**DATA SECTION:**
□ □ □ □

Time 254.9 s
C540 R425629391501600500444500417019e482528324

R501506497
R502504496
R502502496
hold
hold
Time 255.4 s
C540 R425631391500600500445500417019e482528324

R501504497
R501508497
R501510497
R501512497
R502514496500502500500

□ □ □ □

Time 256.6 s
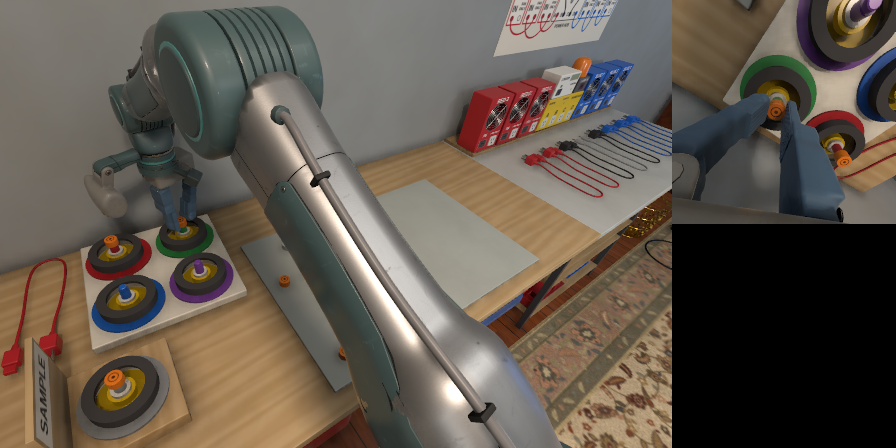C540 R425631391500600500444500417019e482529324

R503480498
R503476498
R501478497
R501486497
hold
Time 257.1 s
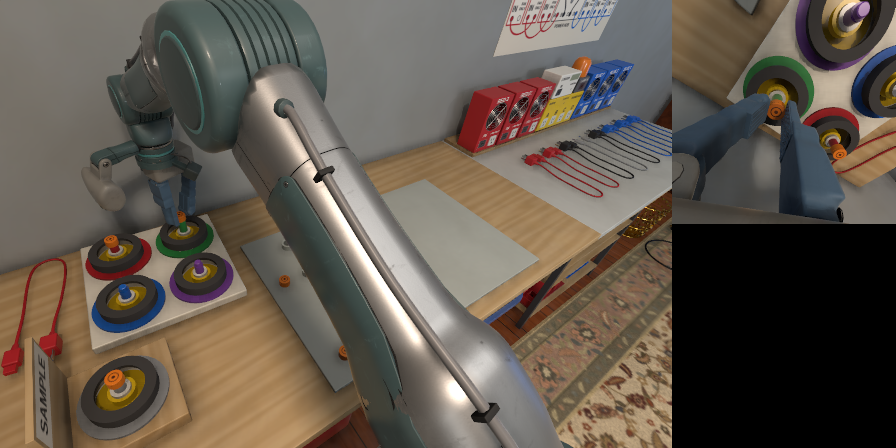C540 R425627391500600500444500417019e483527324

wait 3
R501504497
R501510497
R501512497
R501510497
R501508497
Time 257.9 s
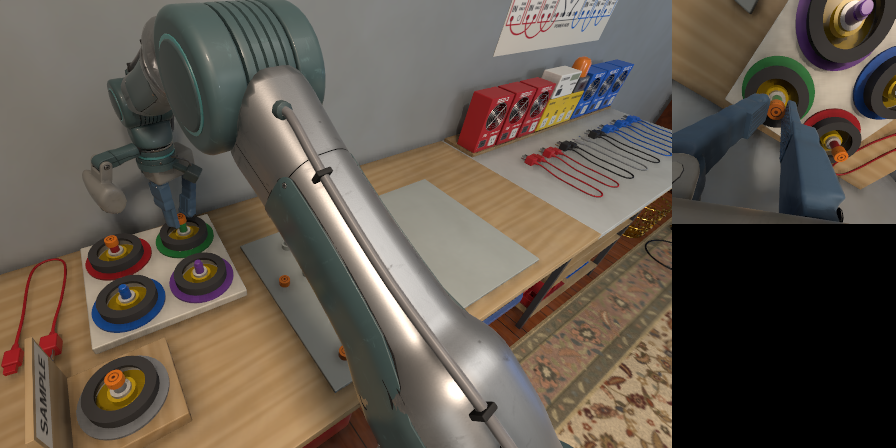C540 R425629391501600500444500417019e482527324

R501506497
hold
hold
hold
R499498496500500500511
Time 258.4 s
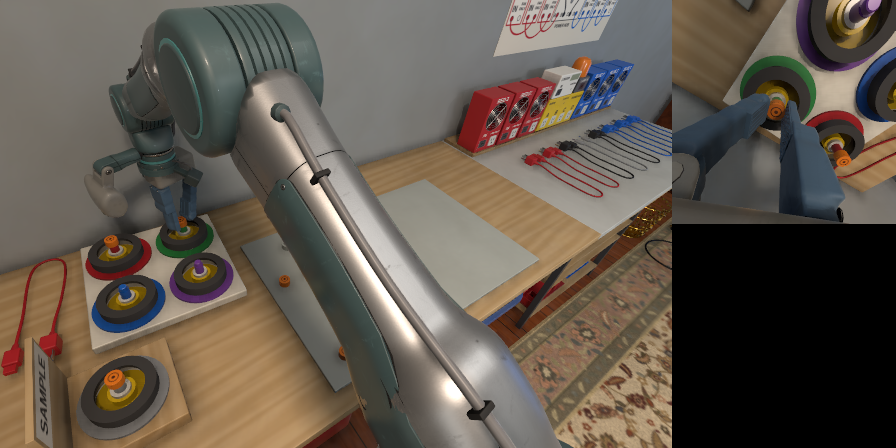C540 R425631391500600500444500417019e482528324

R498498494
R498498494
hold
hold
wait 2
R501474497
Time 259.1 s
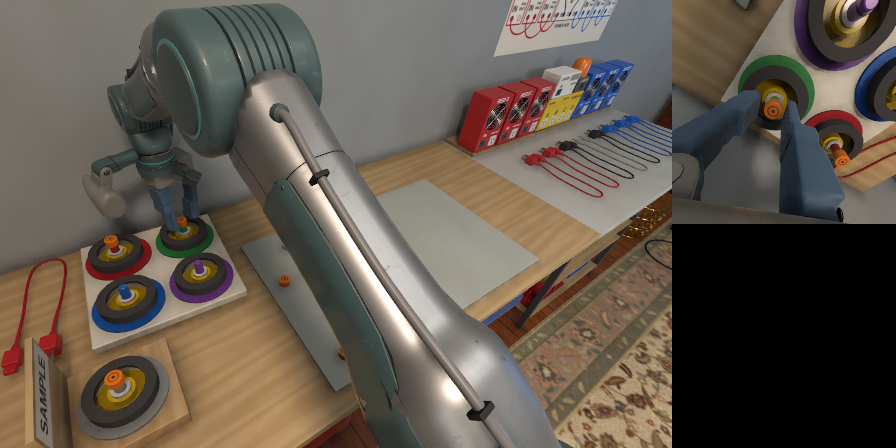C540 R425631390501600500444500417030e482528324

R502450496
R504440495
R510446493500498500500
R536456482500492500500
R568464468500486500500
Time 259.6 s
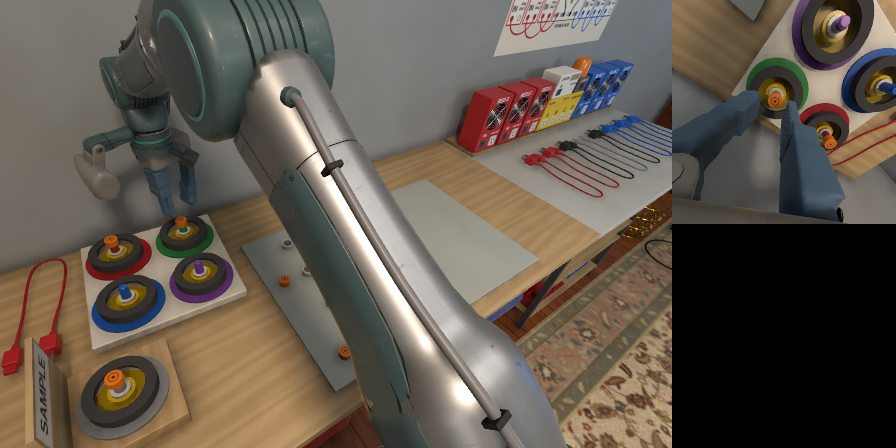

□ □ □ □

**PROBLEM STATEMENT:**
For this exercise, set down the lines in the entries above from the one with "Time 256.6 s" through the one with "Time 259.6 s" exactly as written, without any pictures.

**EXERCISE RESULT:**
Time 256.6 s
C540 R425631391500600500444500417019e482529324

R503480498
R503476498
R501478497
R501486497
hold
Time 257.1 s
C540 R425627391500600500444500417019e483527324

wait 3
R501504497
R501510497
R501512497
R501510497
R501508497
Time 257.9 s
C540 R425629391501600500444500417019e482527324

R501506497
hold
hold
hold
R499498496500500500511
Time 258.4 s
C540 R425631391500600500444500417019e482528324

R498498494
R498498494
hold
hold
wait 2
R501474497
Time 259.1 s
C540 R425631390501600500444500417030e482528324

R502450496
R504440495
R510446493500498500500
R536456482500492500500
R568464468500486500500
Time 259.6 s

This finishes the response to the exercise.